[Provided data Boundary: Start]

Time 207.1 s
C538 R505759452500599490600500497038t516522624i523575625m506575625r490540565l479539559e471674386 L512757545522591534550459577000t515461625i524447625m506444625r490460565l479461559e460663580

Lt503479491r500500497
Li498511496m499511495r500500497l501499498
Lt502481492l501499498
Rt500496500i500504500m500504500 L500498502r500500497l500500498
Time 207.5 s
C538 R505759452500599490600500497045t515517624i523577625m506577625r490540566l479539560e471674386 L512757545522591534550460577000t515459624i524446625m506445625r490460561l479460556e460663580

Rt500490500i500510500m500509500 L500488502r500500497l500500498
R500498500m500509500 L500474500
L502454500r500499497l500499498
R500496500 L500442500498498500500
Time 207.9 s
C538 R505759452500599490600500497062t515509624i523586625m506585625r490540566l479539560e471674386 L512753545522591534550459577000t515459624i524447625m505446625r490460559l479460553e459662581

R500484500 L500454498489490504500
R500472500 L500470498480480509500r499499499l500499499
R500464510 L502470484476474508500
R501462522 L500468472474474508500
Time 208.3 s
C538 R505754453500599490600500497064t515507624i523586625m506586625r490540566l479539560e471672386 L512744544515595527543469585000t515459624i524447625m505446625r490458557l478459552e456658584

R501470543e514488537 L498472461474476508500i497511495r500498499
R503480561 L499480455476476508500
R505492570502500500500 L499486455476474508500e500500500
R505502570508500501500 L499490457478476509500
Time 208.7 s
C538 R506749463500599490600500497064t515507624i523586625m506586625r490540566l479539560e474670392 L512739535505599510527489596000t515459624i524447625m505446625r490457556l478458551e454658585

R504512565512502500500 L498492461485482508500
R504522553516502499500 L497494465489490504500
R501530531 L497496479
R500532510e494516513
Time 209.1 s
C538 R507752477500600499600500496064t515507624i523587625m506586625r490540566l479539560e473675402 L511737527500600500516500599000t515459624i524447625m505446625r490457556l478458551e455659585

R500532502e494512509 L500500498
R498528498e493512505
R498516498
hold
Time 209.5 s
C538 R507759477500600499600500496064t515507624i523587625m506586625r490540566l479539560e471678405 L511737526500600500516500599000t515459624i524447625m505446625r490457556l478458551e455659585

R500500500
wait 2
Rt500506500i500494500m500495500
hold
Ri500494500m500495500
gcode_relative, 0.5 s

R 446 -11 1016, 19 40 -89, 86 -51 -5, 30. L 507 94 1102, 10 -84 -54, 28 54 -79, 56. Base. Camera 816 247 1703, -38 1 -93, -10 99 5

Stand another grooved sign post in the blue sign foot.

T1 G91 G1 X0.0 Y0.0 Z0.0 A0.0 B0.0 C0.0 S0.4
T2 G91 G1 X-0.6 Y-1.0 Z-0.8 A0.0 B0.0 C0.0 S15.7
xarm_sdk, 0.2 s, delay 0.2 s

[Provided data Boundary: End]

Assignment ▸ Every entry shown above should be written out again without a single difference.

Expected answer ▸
Time 207.1 s
C538 R505759452500599490600500497038t516522624i523575625m506575625r490540565l479539559e471674386 L512757545522591534550459577000t515461625i524447625m506444625r490460565l479461559e460663580

Lt503479491r500500497
Li498511496m499511495r500500497l501499498
Lt502481492l501499498
Rt500496500i500504500m500504500 L500498502r500500497l500500498
Time 207.5 s
C538 R505759452500599490600500497045t515517624i523577625m506577625r490540566l479539560e471674386 L512757545522591534550460577000t515459624i524446625m506445625r490460561l479460556e460663580

Rt500490500i500510500m500509500 L500488502r500500497l500500498
R500498500m500509500 L500474500
L502454500r500499497l500499498
R500496500 L500442500498498500500
Time 207.9 s
C538 R505759452500599490600500497062t515509624i523586625m506585625r490540566l479539560e471674386 L512753545522591534550459577000t515459624i524447625m505446625r490460559l479460553e459662581

R500484500 L500454498489490504500
R500472500 L500470498480480509500r499499499l500499499
R500464510 L502470484476474508500
R501462522 L500468472474474508500
Time 208.3 s
C538 R505754453500599490600500497064t515507624i523586625m506586625r490540566l479539560e471672386 L512744544515595527543469585000t515459624i524447625m505446625r490458557l478459552e456658584

R501470543e514488537 L498472461474476508500i497511495r500498499
R503480561 L499480455476476508500
R505492570502500500500 L499486455476474508500e500500500
R505502570508500501500 L499490457478476509500
Time 208.7 s
C538 R506749463500599490600500497064t515507624i523586625m506586625r490540566l479539560e474670392 L512739535505599510527489596000t515459624i524447625m505446625r490457556l478458551e454658585

R504512565512502500500 L498492461485482508500
R504522553516502499500 L497494465489490504500
R501530531 L497496479
R500532510e494516513
Time 209.1 s
C538 R507752477500600499600500496064t515507624i523587625m506586625r490540566l479539560e473675402 L511737527500600500516500599000t515459624i524447625m505446625r490457556l478458551e455659585

R500532502e494512509 L500500498
R498528498e493512505
R498516498
hold
Time 209.5 s
C538 R507759477500600499600500496064t515507624i523587625m506586625r490540566l479539560e471678405 L511737526500600500516500599000t515459624i524447625m505446625r490457556l478458551e455659585

R500500500
wait 2
Rt500506500i500494500m500495500
hold
Ri500494500m500495500
gcode_relative, 0.5 s

R 446 -11 1016, 19 40 -89, 86 -51 -5, 30. L 507 94 1102, 10 -84 -54, 28 54 -79, 56. Base. Camera 816 247 1703, -38 1 -93, -10 99 5

Stand another grooved sign post in the blue sign foot.

T1 G91 G1 X0.0 Y0.0 Z0.0 A0.0 B0.0 C0.0 S0.4
T2 G91 G1 X-0.6 Y-1.0 Z-0.8 A0.0 B0.0 C0.0 S15.7
xarm_sdk, 0.2 s, delay 0.2 s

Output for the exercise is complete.